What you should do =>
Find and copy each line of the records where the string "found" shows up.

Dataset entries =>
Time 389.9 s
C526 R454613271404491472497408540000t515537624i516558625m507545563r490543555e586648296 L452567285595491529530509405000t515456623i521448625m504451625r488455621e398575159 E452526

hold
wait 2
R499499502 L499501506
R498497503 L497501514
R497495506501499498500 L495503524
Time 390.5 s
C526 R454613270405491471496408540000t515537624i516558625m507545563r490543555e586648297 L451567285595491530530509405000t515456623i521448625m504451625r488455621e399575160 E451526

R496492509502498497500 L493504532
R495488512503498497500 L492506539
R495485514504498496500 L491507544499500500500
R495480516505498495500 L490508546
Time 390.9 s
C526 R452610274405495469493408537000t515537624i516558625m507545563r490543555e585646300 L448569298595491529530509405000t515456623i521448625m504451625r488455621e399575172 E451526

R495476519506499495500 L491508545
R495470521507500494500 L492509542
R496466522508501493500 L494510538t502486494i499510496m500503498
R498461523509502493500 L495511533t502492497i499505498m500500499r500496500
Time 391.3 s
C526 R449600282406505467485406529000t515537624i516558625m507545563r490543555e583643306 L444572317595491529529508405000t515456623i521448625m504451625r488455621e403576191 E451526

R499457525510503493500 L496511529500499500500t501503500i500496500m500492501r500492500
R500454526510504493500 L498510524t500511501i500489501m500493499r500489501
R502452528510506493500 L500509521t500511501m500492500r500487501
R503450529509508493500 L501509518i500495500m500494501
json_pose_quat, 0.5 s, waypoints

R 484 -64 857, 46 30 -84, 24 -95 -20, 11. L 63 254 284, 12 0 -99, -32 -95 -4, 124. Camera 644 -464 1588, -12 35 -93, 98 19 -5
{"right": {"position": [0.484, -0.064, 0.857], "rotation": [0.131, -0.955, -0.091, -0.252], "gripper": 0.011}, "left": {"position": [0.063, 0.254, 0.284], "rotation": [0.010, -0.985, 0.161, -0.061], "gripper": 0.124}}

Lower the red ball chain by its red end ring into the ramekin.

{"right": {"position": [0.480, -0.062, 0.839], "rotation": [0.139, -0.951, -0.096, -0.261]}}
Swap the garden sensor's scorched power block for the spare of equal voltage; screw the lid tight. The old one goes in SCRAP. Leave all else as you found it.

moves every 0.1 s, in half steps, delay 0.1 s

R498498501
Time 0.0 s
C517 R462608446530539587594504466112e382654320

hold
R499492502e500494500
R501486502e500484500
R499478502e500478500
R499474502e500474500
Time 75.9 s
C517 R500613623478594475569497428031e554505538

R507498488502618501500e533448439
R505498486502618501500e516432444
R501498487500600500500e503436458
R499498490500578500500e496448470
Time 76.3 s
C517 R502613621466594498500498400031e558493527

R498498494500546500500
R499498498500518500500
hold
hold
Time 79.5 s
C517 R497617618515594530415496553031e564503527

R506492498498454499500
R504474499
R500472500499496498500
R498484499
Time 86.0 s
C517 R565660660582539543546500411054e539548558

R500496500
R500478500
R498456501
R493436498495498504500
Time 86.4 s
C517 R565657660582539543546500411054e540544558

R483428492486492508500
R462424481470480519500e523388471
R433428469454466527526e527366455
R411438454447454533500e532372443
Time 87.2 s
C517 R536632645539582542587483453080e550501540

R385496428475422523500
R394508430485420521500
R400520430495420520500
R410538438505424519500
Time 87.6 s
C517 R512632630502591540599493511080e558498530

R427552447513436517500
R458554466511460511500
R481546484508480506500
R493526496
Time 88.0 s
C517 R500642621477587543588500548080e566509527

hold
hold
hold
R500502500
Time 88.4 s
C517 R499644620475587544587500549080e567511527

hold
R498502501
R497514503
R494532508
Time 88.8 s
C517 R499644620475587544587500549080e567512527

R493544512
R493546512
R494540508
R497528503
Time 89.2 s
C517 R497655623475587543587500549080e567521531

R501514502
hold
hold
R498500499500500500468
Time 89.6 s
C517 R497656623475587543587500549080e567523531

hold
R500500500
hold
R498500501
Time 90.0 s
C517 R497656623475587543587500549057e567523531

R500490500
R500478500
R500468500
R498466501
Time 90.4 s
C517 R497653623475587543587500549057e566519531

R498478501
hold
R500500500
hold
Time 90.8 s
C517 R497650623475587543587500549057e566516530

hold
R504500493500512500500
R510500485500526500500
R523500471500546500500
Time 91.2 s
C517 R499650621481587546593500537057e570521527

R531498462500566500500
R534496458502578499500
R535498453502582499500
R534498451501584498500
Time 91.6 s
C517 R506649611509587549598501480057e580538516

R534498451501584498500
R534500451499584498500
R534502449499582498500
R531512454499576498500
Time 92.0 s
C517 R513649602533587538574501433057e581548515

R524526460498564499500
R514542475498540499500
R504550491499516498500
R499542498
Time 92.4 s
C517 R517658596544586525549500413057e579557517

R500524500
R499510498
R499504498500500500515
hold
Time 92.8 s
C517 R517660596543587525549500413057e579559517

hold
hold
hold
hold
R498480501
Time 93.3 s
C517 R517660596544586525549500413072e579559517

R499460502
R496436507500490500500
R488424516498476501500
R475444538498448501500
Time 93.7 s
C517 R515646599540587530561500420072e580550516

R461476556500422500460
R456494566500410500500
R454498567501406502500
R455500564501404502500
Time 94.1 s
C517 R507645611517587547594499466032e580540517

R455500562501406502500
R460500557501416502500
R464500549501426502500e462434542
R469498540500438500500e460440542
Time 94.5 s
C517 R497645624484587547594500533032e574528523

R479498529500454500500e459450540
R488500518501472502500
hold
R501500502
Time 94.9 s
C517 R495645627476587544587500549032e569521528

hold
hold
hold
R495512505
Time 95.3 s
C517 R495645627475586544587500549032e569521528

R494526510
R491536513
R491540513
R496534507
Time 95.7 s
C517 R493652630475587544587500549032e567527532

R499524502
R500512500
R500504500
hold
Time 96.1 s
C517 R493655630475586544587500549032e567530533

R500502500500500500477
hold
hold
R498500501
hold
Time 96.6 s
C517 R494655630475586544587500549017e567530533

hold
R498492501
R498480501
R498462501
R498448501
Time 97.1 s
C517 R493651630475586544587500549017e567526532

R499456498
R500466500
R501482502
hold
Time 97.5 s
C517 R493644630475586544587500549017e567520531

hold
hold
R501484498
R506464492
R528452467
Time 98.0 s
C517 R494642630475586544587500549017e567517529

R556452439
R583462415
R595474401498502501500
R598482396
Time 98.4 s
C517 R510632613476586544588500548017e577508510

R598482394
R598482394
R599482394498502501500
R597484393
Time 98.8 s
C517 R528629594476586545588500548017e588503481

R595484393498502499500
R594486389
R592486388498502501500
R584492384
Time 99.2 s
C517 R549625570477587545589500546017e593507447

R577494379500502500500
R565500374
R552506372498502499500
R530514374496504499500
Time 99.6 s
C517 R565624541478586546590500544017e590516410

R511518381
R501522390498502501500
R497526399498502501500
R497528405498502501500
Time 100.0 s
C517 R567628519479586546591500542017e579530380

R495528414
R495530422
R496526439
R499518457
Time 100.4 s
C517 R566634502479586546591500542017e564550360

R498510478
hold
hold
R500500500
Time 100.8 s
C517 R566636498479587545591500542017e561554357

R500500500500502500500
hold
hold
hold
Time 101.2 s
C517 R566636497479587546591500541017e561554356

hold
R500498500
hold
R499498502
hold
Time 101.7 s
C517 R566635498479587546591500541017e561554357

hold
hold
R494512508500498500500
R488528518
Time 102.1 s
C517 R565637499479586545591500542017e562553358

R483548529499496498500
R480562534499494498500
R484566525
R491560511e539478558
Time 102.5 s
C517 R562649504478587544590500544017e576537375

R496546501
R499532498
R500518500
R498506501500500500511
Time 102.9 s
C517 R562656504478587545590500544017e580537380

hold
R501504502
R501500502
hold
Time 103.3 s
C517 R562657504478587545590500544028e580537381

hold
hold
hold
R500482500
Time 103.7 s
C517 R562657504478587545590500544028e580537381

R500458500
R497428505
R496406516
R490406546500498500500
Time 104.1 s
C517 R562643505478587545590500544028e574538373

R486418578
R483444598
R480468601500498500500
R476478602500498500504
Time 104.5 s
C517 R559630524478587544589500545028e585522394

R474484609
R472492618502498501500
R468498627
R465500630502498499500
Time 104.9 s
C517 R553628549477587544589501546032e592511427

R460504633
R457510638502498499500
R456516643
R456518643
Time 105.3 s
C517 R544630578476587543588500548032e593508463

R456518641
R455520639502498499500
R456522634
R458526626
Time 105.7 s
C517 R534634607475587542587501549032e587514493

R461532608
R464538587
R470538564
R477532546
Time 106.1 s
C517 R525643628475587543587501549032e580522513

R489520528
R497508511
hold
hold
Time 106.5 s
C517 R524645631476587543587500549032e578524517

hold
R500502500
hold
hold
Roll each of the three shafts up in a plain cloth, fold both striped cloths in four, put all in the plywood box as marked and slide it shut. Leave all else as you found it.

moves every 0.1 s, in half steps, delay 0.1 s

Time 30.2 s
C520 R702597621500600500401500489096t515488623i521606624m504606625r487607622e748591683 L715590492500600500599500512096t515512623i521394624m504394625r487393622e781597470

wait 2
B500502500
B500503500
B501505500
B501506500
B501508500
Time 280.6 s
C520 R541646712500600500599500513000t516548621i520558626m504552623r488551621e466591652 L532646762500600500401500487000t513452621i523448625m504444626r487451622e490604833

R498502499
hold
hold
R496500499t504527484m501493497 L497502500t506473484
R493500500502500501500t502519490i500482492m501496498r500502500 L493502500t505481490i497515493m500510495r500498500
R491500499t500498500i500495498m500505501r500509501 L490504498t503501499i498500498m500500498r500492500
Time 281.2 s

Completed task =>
Swap the garden sensor's scorched power block for the spare of equal voltage; screw the lid tight. The old one goes in SCRAP. Leave all else as you found it.
Roll each of the three shafts up in a plain cloth, fold both striped cloths in four, put all in the plywood box as marked and slide it shut. Leave all else as you found it.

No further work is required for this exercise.